Manduria. Dopo l’incontro con le associazioni di categoria il Sindaco Pecoraro modifica l’ordinanza sulla movida.

Il Sindaco di Manduria, Dott. Gregorio Pecoraro, dopo l’incontro tenutosi in data 17 Maggio 2022 con le associazioni di categoria dell’area Commercio e, tenuto conto delle richieste emerse nell’incontro dalle stesse associazioni ha deciso di modificare la precedente ordinanza n° 78/2022 emessa per regolamentare la Movida manduriana.
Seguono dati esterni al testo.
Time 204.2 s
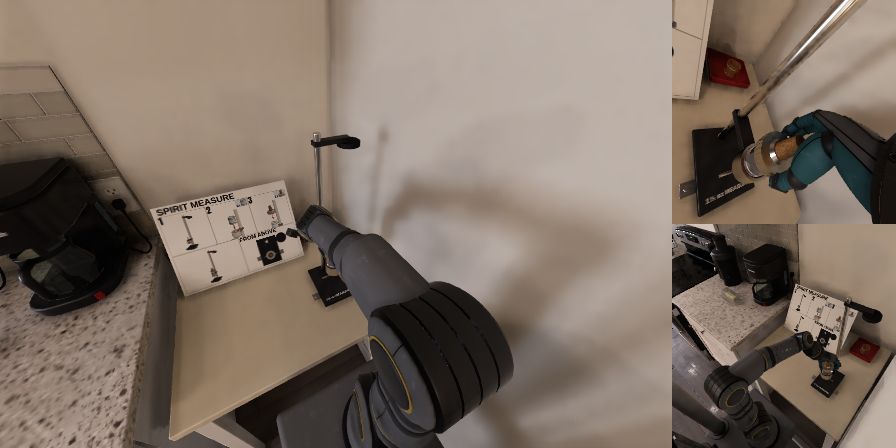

Tale decisione è stata presa anche grazie all’impegno dei commercianti del Centro Storico che, a loro dire, presteranno attività di collaborazione e controllo per garantire la sicurezza urbana, la salute pubblica per prevenire comportamenti di inciviltà urbana.

La nuova ordinanza in sostanza prevede che:

L’orario di chiusura delle attività di somministrazioni di bevande ed alimenti del Centro Storico passi dalle ore 01.00 di tutti i giorni alle ore 03.00 a patto che, come detto prima, ci sia controllo da parte degli stessi commercianti anche avvalendosi di operatori addetti che gli avventori non siano colpevoli di atti che possano disturbare la quiete pubblica e che nell’area esterna non si tengano comportamenti che possano contrastare l’igiene pubblica, il decoro urbano e ambientale.

La vendita di bevande alcoliche e superalcoliche venga prolungato sino alle ore 03.00 e l’assoluto divieto di somministrazione di alcolici ai minori di 18 anni e a soggetti in evidente alterazione psicofisica.

Sia vietata la vendita d’asporto o in piedi  di bevande alcoliche o superalcoliche in contenitori di vetro o lattine.

Sia vietata la vendita di bevande alcoliche mediante distributori automatici dalle ore 20.00 fino alle ore 07.00 del giorno successivo.

Non vengano diffusi suoni o musica oltre l’orario previsto dalle vigenti norme nazionali o regionali in modo che non possa recare disturbo al risposo delle persone fino alle ore 08.00 del giorno successivo e lo stesso divieto è applicato ad intrattenimento musicale all’interno diffuso mediante  apparecchiatura di amplificazione.

Fatta eccezione per queste modifiche resta comunque il divieto di:

Gettare per terra carte, bottiglie di vetro, lattine, rifiuti solidi o liquidi
Imbrattare con scritte e disegni muri ed edifici pubblici, privati, luoghi di culto e monumenti artistici. Recare danno con atti vandalici ad edifici pubblici, privati ed arie verdi.
Schiamazzare, urlare e ogni altro atto di molestia dovuto all’alcool che possa ledere l’altrui serenità.
Bivaccare ed usare luoghi pubblici, privati ed arie verdi come siti di deiezione
Bere alcolici per strada lontano dai locali pubblici.
Sostare per consumare bevande o cibo per strada lontano dai locali pubblici
Stazionare dinanzi a residenze private o locande ostacolando l’ingresso di chi vi abita o di chi vi dimora.

La presente ordinanza è da considerarsi già in vigore.